Ces mots la heurtèrent comme si elle avait pris un autre coup dans le visage. Mais elle se dit qu’ils ne lui étaient pas réellement adressés. Elle pouvait voir certains convives de son époux assemblés au sommet de l’escalier, assistant à la scène, et entendre d’autres hommes se déplacer derrière elle – des habitants de la citadelle venus voir ce qui se passait. Elle l’avait défié, avait sapé son autorité, ici, dans son propre palais, pendant que ses hommes festoyaient. Elle savait qu’il ne pouvait le tolérer. Il devait la blâmer, lui rappeler quel était son rôle.

Le moment n’était pas venu de faire preuve de fierté. Elle savait comment agir. Elle grimpa les quelques marches qui la séparaient de son époux et s’agenouilla à ses pieds.

— Je regrette, mon seigneur, dit-elle, s’efforçant d’affermir sa voix qui tremblait, afin que ceux qui étaient présents l’entendent. Je t’ai trahi et je te prie de me pardonner. Cela ne se produira plus.

Puis elle lui embrassa les pieds, ce qui amplifia la douleur de sa lèvre fendue.

Il demeura silencieux un instant, sans doute surpris par son geste, et se demandant comment réagir.

— Lève-toi ! finit-il par aboyer, en reculant.

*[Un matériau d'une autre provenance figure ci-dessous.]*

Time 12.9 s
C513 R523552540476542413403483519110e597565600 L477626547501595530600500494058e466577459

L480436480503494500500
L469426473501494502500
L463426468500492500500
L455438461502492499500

Il remonta les marches, en tirant Leukippe derrière lui, et Klytemnestre le suivit, tête baissée, une expression de remords sur son visage douloureux.

Elle espérait avoir agi de manière à éviter d’autres réactions violentes à l’encontre de Leukippe ou d’elle-même. Tout en avançant, elle priait silencieusement pour que le rôle d’Eudora soit passé inaperçu.

Une lueur d’espoir la traversa lorsqu’ils franchirent la porte du palais : Agamemnon pensait qu’elle avait agi par jalousie, qu’elle souhaitait simplement se débarrasser d’une rivale. Il n’avait pas évoqué Kalchas, ni le rôle que celui-ci avait joué. Le prêtre aurait risqué la disgrâce ou un châtiment corporel pour avoir comploté contre le roi, mais il apparaissait désormais à l’abri des représailles. Cela était positif.